Our fourth C is Console. What is the UI that you're gonna use to monitor all these? Maybe it grew out of a traditional data protection or backup UI. Maybe it's your hypervisor UI or assistance management UI. But what console or consoles will you use, and who will be the operators of those consoles. And that being said, can you do more than monitor, observe? Can you manage by taking action? Can you gain insights to actually understand what's going on and why instead of just metrics or green, yellow, red? Ideally, can the infrastructure manage itself? Can it glean the insight to what's actually happening, compare that with the policies and the control layer, and autonomously adapt or enable?
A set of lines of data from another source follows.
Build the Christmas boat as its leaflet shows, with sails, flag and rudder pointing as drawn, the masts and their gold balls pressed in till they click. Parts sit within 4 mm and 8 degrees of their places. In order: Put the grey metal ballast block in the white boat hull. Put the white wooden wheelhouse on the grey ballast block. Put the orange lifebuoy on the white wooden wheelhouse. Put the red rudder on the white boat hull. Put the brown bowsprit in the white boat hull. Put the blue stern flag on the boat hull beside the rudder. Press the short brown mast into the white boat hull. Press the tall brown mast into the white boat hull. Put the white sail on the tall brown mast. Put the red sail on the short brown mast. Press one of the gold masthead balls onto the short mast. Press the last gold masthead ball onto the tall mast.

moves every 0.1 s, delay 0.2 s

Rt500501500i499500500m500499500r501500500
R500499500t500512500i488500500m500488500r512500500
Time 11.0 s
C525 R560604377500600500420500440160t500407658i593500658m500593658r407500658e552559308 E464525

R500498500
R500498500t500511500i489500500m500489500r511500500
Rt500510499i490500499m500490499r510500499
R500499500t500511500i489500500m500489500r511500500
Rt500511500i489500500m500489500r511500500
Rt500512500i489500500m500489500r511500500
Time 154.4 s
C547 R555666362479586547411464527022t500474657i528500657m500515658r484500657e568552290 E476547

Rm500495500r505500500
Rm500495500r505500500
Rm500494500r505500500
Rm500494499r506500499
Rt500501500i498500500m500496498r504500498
Those last ideas are exciting because it gets humans out of the grime, and lets you focus on the smarter parts of IT that require creativity, not repetitive minutia. That said, neither you nor your autonomous data management solution can do much without the catalog. What data do you have? What are the regulatory, operational, or criticality of that data? Where are all the places that you have copies of that data, and why are you keeping it or each of its copies and for how long? If you have a robust catalog, not just an index of what you backed up or archived, but a rich and comprehensive understanding of the data across your various containers, then, perhaps only then, can you do things like copy it to management, keeping what you need, discarding the rest, enabling new scenarios. In fact, with the right catalog at the center of your policy controller and your management console, you really are in data management, not just data protection, data availability, or data preservation.
Five years from now, data protection may not even be a standalone thing or at least not built out of separate products or widgets. Instead, you'll define policies and the infrastructure will just do it, how often, how long, where at. You won't or shouldn't care about where the zeros and ones are stored, how they move between platforms, on what media they reside. As long as you can reliably get to what you need when you need it. You gonna care less about the conduits and the containers. What you will care about are the policies that define the SLA retention, the efficiency. Where is my stuff? Am I keeping what I need? Am I deleting what I don't? How else can I leverage what I've got? You're going to care more about control through your console powered by your catalog.
There's some other Cs that are worth consideration, Cost, Complexity, Credibility, Collaboration, Corporate Culture, but those will have to wait for another day. Data management is the future and it starts with at least five Cs.